In a world of faux-hawks and mall-store Ramones tees, it’s easy to assume that real punk and all it stands for are extinct. We kinda felt that way too, but after seeing Susan Dynner’s awesome new documentary Punk’s Not Dead, we’ve flipped like Flipper. We’re not the only ones: The film’s premiere at the Henry Fonda Musicbox last Wednesday brought out No Doubt’s Adrian Young and Tony Kanal, Warped Tour mastermind Kevin Lyman, Marisa Tomei (!) and lots of colorfully dyed heads. The doc not only covers punk’s NYC, L.A. and U.K. origins, it also explores punk stereotypes (employing classic footage from the infamous punk-themed episodes of ChiPs and Quincy!), the pop-punk paradox, and the new generation of hardcore DIY happenings. What really convinced us, though, was the footage and interviews with bands like The Adicts, The UK Subs and Channel 3, all of whom still tour and incite spit-soaked slam-pits. The latter played the afterparty, along with The Diffs, The (inaccurately named) God Awfuls and Dr. Know, and though the room emptied out after the screening, you wouldn’t have known it from the performances — as shrieky, aggressive and, yes, alive as you can get.

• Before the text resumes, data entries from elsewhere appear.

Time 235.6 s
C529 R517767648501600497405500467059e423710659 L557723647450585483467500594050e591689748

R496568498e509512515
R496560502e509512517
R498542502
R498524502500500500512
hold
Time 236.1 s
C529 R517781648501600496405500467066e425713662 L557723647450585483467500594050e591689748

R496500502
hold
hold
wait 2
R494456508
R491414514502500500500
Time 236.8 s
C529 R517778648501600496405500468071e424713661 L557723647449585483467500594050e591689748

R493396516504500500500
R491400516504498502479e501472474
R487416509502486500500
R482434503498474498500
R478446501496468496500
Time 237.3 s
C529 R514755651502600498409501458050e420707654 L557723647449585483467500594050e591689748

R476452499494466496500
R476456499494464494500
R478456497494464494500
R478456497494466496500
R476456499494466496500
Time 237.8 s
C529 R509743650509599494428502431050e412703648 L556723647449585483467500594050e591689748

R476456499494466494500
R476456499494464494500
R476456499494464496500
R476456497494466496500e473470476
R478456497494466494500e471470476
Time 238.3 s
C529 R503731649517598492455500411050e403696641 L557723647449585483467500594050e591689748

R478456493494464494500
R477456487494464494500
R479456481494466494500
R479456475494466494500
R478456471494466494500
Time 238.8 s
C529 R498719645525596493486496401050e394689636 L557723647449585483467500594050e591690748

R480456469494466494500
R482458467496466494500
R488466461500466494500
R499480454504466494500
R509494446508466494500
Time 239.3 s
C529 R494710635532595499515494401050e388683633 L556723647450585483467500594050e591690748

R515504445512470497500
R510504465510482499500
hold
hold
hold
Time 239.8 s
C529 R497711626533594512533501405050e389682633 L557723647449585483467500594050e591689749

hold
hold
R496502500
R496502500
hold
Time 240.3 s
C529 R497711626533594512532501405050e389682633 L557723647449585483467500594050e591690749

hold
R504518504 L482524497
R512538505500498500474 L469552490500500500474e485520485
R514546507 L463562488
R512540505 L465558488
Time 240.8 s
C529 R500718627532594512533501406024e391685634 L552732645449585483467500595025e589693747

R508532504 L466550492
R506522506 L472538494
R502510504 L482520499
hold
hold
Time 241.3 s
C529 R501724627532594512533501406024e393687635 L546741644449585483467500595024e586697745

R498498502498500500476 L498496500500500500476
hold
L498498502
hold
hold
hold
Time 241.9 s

Clowns to the Left, Hipsters to the Right

What’s scarier than a pit full of punks? Try a heap of a hundred or so too-hip VIPs all scrambling to find their keys and cars after a bumbling valet service loses ’em and mixes up the parking stubs. That’s exactly what we got stuck in after the block party for Melrose Place’s Diesel store opening last week. The fete was the very definition of fabulous: copious amounts of food and champagne, gorgeous party goers (who were especially fun to watch as they straddled a mechanical bull in the middle of the bash), and scorching live music (by Hot Hot Heat). But the valet fiasco was unforgettable: Nightranger waited for nearly two excruciating yet strangely entertaining hours amid ranting models, irate industry types and familiar faces including Everybody Hates Chris Tichina Arnold, American Idol’s Constantine Maroulis, Wilson Cruz (the gay guy from My So-Called Life) and bloated rich boy Brandon Davis (who flashed big bills at the valets and still had to wait with us non-millionaires… ha!). And while it was cool to see everyone on a level playing — uh, parking — field, we were so traumatized by the malevolent B-list mob scene, we canceled plans for the following night – including the benefit for Carlos Santana’s Milagro Foundation at Avalon and Reebok’s Old School vs. New School DJ Battle in Beverly Hills. (Lindsay Lohan was scheduled to spin, but pulled out after her accident the week before.) Drunk drama queens + incompetent valets = Reasons to cab it next time!

More in Store…

We needed retail therapy, and Silver Lake boutique Ghetto Gloss came through with its monthly Kraftworks fair: Bands including kiddie music makers The Squee-Gees played while vendors Rosemary’s Billygoat and Baby Rab hawked everything from biker baby clothes to satanic belt buckles. G.G. owner Fiora Boes, who holds the shoppy-do the first Sat. of the month in the store’s parking lot, gave us the scoop on her latest project too: The Locker Room, a traveling art exhibit to feature gym locker installations by the likes of Robert Williams and Dennis Hopper. When the show gets going in ’08, there’ll be a book, a documentary and a charity — The HeArt Foundation — that benefits. She’s putting out the call for school-scarred artists this week. See www.thelockerroomproject.com for the Cliff’s Notes.